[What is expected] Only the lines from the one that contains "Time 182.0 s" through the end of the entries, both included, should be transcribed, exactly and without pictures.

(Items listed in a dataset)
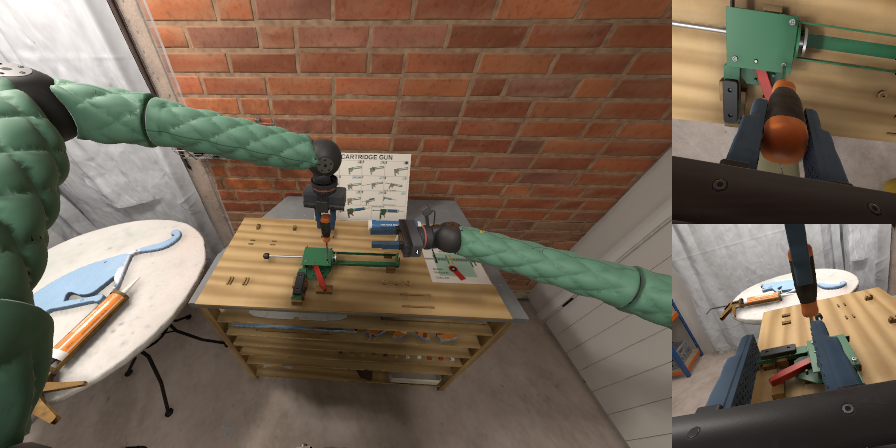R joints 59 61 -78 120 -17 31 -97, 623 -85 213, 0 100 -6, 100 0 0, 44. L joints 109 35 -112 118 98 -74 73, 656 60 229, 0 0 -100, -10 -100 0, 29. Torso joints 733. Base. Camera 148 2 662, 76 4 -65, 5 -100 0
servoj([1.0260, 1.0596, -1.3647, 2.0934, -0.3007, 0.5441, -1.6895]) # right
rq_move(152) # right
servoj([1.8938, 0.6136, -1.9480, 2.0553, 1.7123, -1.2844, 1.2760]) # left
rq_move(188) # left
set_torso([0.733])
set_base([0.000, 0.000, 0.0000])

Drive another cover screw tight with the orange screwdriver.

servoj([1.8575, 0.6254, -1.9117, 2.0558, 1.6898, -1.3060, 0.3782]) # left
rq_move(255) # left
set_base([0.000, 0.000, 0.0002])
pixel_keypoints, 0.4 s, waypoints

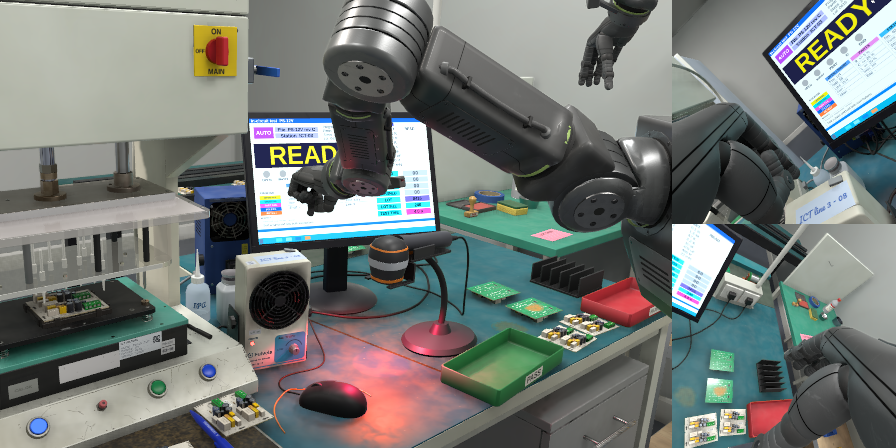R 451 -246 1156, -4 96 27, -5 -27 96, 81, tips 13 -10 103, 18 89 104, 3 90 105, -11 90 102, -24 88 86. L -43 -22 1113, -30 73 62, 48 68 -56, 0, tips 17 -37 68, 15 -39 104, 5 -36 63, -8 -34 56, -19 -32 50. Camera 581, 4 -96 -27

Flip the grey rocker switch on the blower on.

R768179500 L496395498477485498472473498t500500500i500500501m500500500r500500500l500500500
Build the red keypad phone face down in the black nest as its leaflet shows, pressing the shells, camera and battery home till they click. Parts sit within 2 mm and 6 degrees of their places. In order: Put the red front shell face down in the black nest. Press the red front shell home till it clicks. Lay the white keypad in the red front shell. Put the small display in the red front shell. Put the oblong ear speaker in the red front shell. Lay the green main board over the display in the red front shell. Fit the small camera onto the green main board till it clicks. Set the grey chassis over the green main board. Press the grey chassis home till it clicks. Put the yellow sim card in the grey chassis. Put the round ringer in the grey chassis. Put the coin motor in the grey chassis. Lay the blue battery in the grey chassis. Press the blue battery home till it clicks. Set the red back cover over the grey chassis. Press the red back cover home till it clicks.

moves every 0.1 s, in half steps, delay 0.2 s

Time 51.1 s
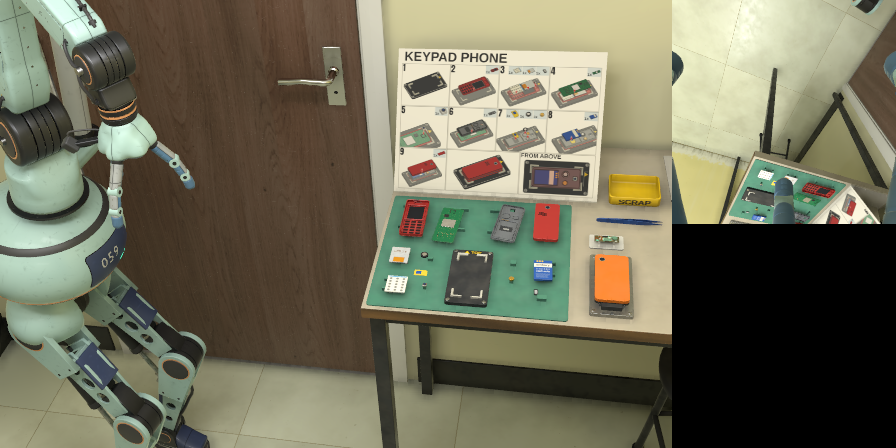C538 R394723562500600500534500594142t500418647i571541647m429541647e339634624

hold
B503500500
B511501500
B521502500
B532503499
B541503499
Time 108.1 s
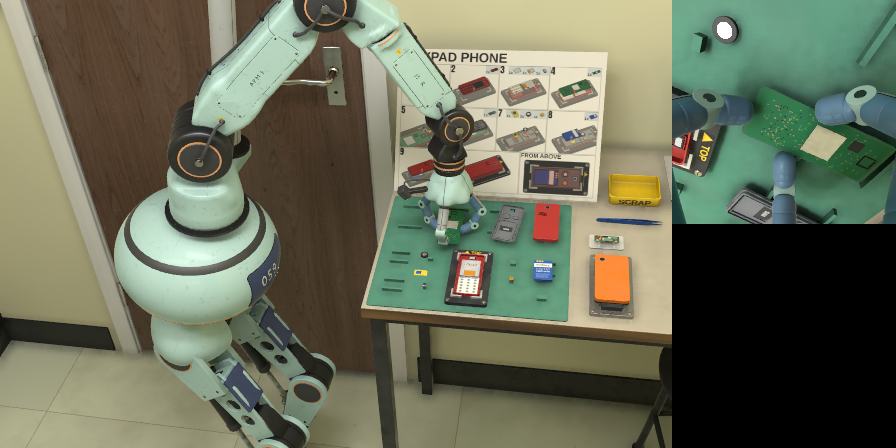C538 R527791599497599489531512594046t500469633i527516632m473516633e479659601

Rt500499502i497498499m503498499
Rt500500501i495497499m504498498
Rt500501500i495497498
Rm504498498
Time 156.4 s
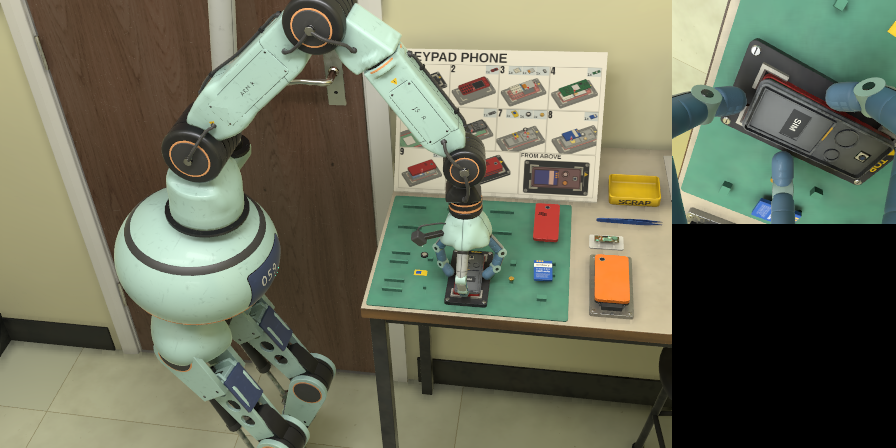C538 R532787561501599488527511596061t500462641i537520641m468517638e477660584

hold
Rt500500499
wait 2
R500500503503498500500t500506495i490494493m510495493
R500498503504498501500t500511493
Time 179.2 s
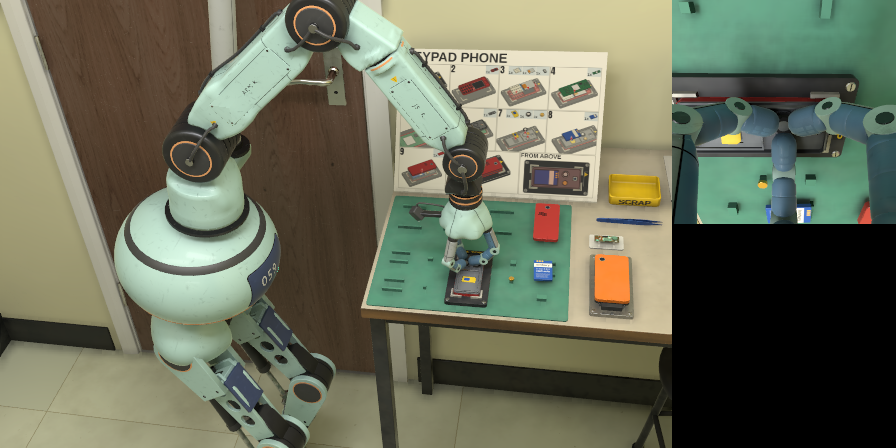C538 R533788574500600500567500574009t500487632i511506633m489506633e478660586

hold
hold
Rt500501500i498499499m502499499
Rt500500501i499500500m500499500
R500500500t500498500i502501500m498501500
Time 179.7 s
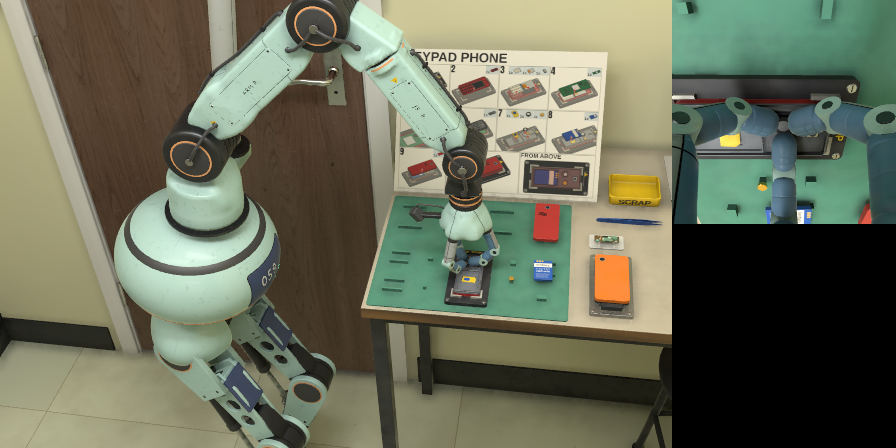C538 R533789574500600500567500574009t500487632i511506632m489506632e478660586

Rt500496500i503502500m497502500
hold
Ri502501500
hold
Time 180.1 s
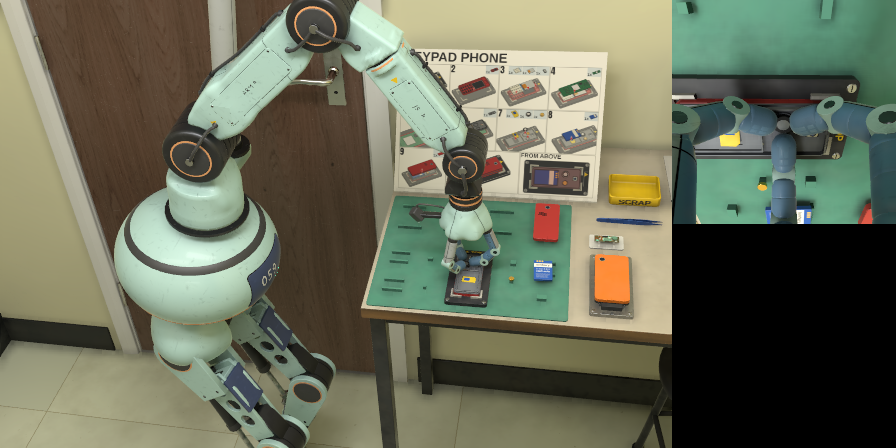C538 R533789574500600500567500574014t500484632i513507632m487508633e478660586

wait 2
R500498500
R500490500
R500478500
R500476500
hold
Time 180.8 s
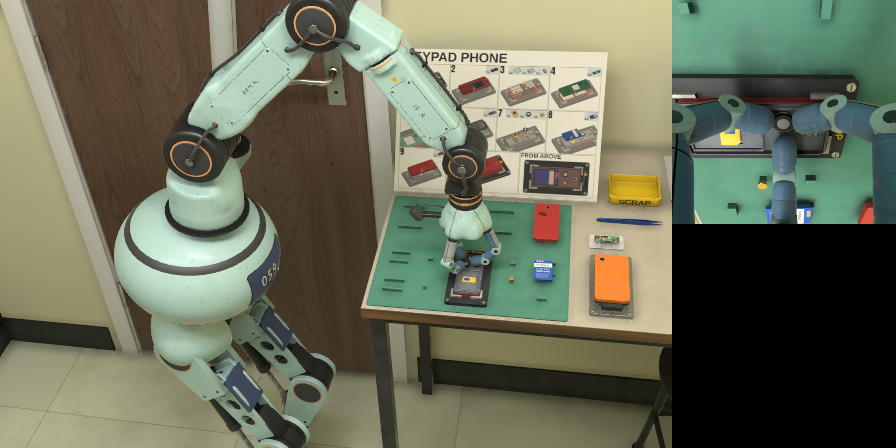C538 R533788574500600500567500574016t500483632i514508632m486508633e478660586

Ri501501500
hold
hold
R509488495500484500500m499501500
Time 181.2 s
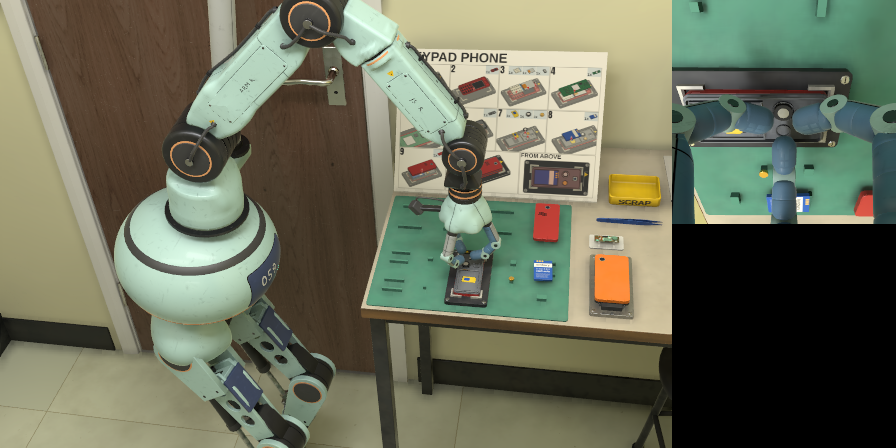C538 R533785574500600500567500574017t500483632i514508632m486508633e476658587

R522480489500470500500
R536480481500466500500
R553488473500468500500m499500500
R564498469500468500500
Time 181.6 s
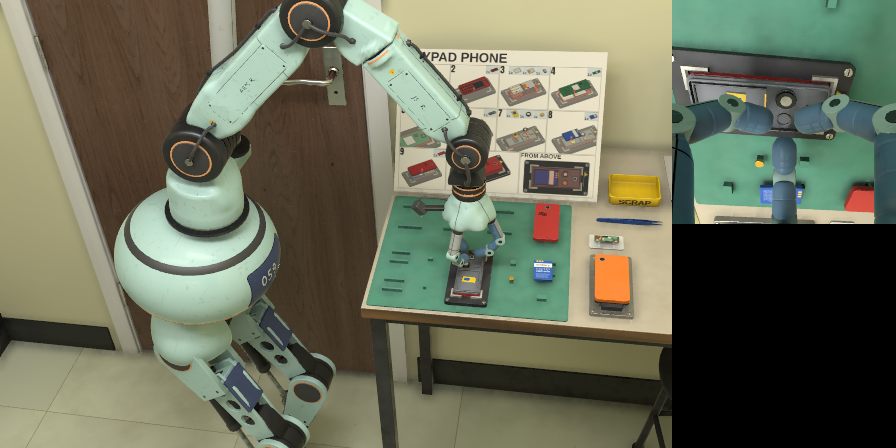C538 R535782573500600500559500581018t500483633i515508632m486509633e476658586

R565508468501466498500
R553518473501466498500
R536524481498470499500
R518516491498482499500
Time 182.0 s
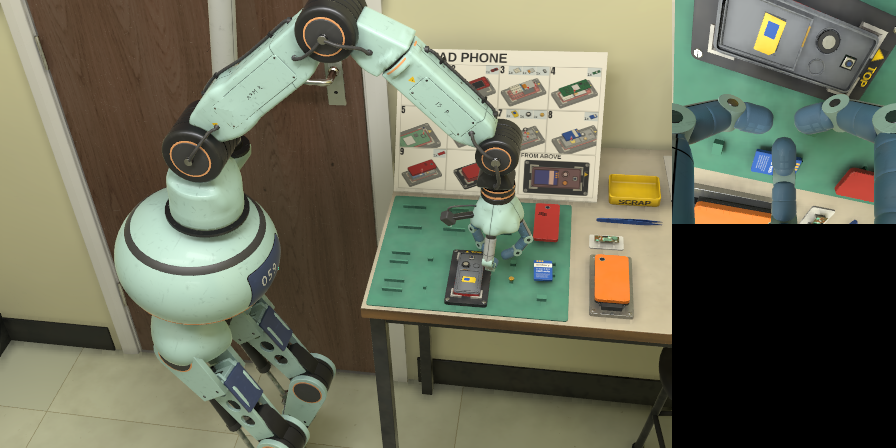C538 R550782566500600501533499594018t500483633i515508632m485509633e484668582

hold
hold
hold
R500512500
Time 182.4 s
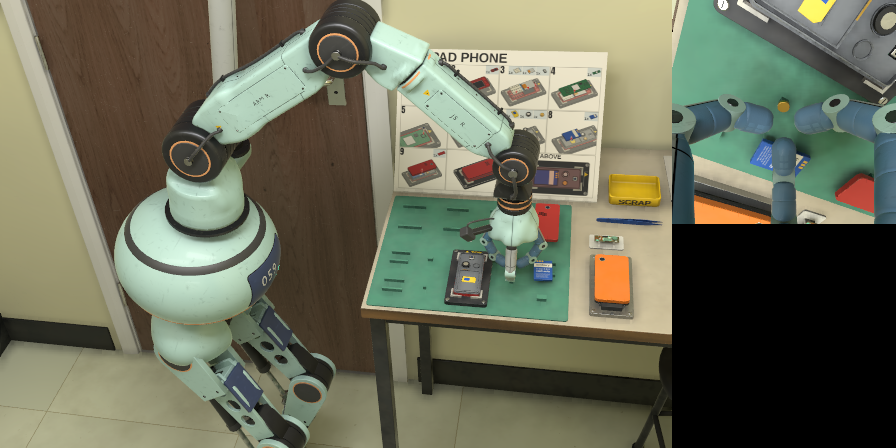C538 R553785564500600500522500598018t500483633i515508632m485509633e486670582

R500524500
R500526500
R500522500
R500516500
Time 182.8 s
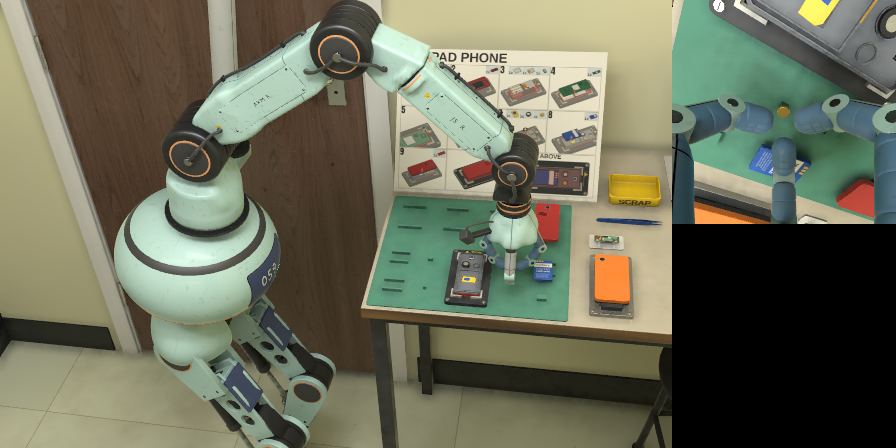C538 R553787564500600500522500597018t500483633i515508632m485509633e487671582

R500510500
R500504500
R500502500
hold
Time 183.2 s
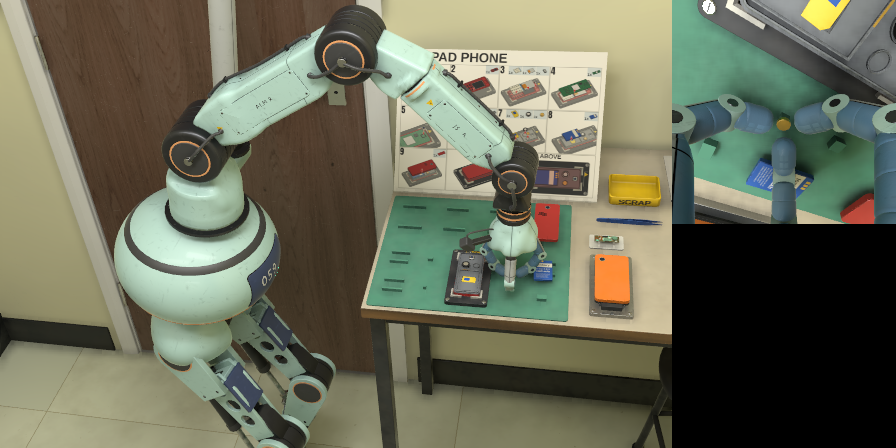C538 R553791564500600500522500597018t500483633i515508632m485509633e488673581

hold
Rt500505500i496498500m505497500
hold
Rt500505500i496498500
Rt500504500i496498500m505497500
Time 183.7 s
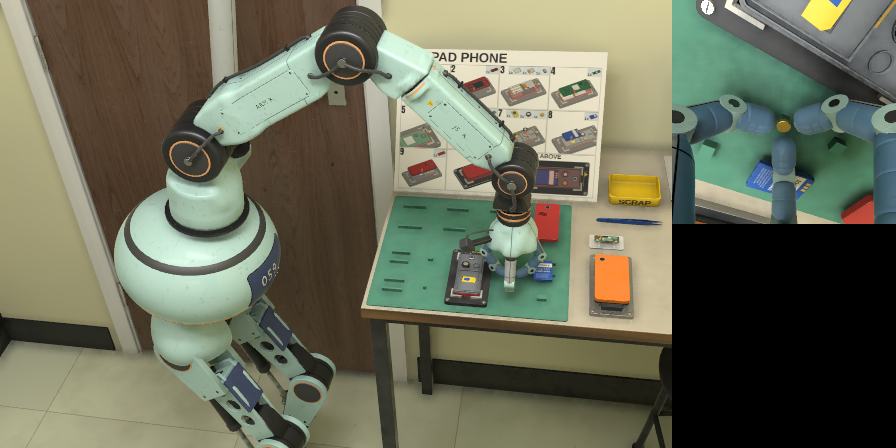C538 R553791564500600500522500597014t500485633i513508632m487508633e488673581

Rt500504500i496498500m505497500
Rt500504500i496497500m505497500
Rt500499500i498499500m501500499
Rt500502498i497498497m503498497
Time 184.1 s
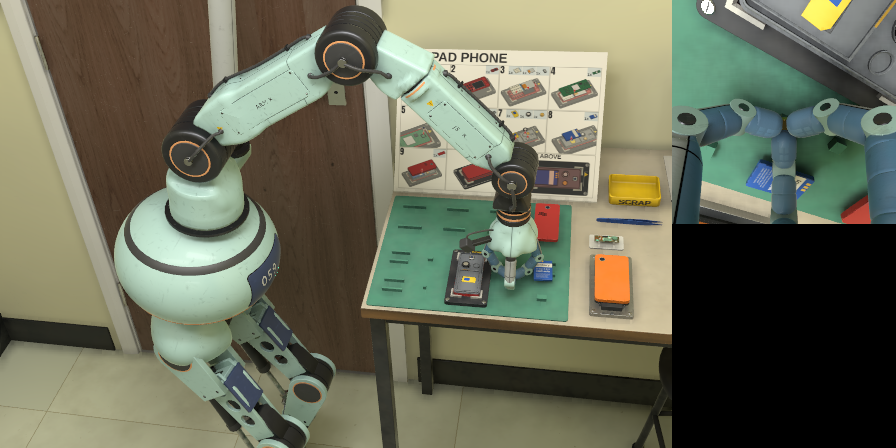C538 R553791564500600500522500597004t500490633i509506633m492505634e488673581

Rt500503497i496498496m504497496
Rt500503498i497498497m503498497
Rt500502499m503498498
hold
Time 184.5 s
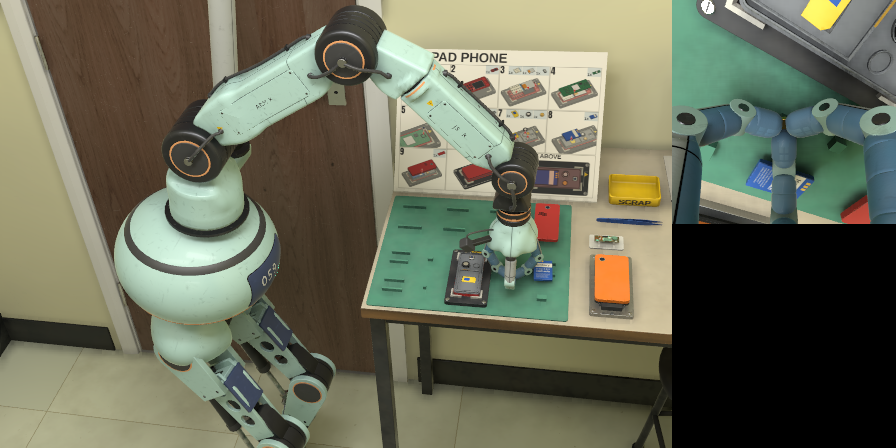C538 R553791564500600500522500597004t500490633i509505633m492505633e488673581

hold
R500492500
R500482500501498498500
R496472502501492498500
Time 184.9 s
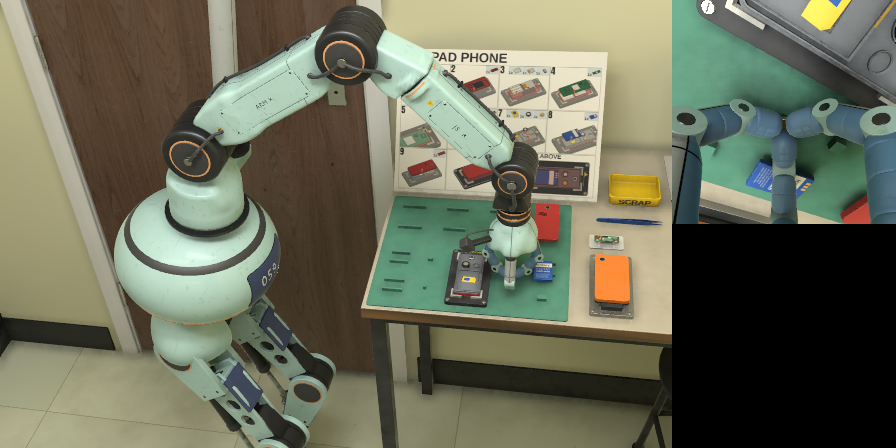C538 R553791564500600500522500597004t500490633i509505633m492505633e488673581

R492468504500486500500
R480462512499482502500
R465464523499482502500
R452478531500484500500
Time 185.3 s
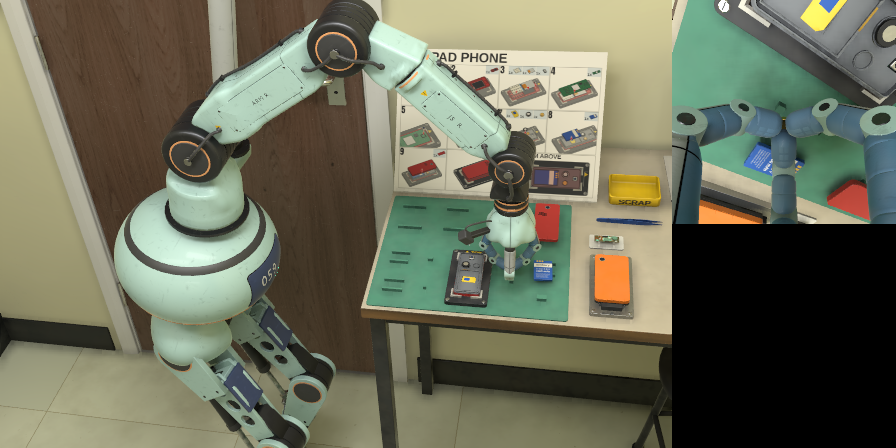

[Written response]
Time 182.0 s
C538 R550782566500600501533499594018t500483633i515508632m485509633e484668582

hold
hold
hold
R500512500
Time 182.4 s
C538 R553785564500600500522500598018t500483633i515508632m485509633e486670582

R500524500
R500526500
R500522500
R500516500
Time 182.8 s
C538 R553787564500600500522500597018t500483633i515508632m485509633e487671582

R500510500
R500504500
R500502500
hold
Time 183.2 s
C538 R553791564500600500522500597018t500483633i515508632m485509633e488673581

hold
Rt500505500i496498500m505497500
hold
Rt500505500i496498500
Rt500504500i496498500m505497500
Time 183.7 s
C538 R553791564500600500522500597014t500485633i513508632m487508633e488673581

Rt500504500i496498500m505497500
Rt500504500i496497500m505497500
Rt500499500i498499500m501500499
Rt500502498i497498497m503498497
Time 184.1 s
C538 R553791564500600500522500597004t500490633i509506633m492505634e488673581

Rt500503497i496498496m504497496
Rt500503498i497498497m503498497
Rt500502499m503498498
hold
Time 184.5 s
C538 R553791564500600500522500597004t500490633i509505633m492505633e488673581

hold
R500492500
R500482500501498498500
R496472502501492498500
Time 184.9 s
C538 R553791564500600500522500597004t500490633i509505633m492505633e488673581

R492468504500486500500
R480462512499482502500
R465464523499482502500
R452478531500484500500
Time 185.3 s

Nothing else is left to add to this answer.